April Surgent


April Surgent’s fused and cameo-engraved glass panels have a story to tell, recalling glimpses of people and places like translucent fragments of memory. In late 2005, the artist spent four months traveling in Spain and Europe on a grant from the Spanish embassy in Australia. She cataloged her travels though writing, sketches, and photography, ultimately translating her documentation into a body of work for her 2006 solo debut at the Bullseye Gallery, “A Meandering Tale.”

“My work investigates the importance of the inherent link between person and place, says Surgent. “Places have the power to shape people’s perceptions of themselves and others, and to affect what and how we think, feel, see, remember and act…Having a natural bond to places, we are often understood and understand ourselves through them.”

Surgent’s work is a diary of sorts, logging a journey that began when she was just 13 years old. Traveling in Victoria, British Columbia, she glimpsed the workings of a hot glass studio. “Like many others before me, I was immediately seduced,” says Surgent.

She began glassblowing lessons at 14 and, during her junior year of high school, was an exchange student in Bornholm, Denmark.
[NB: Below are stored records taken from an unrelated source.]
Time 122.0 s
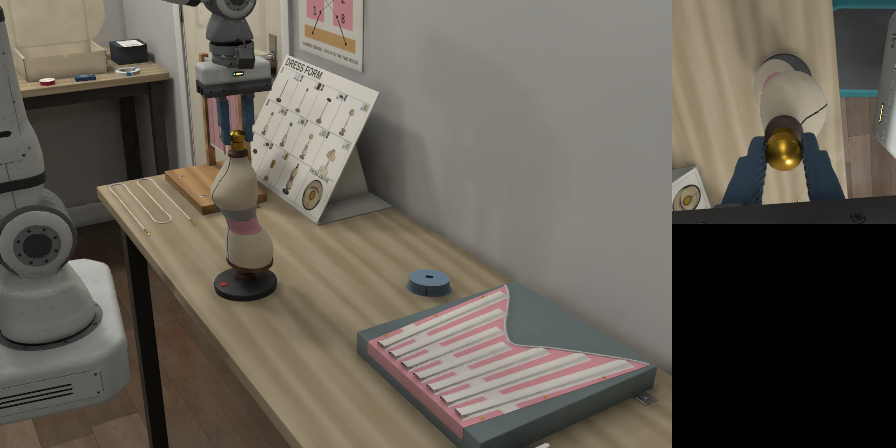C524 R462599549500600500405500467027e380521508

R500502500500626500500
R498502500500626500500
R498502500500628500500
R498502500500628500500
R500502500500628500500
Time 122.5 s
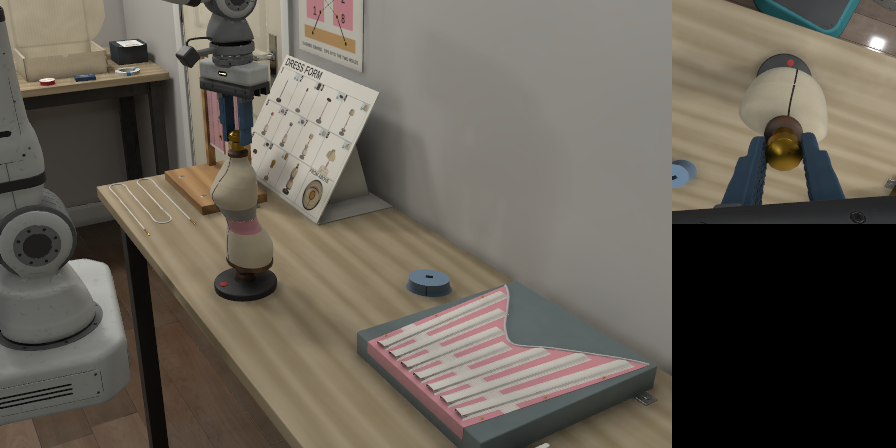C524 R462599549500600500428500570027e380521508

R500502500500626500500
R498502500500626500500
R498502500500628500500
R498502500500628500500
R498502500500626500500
She studied glass production there and then earned a scholarship at the College for Creative Studies in Detroit. She completed her degree with honors at Australia National University’s School of Art in Canberra where she studied with Jane Bruce, Deb Jones, and Richard Whiteley. In 2003, during her third year at ANU, Surgent received a scholarship to Pilchuck Glass School where she learned cold-working and traditional cameo-engraving techniques from Jiri Harcuba. “[Harcuba] has been one of the most influential people in my life,” notes Surgent. “Had I not taken his class, I would not be engraving glass to the extent that I am today.”

Surgent has worked with Bullseye Glass Co. and the Bullseye Gallery since she was a student at ANU. After completing her degree, she participated in an artist exchange with Bullseye where she created work for her debut exhibition at SOFA/Chicago 2005.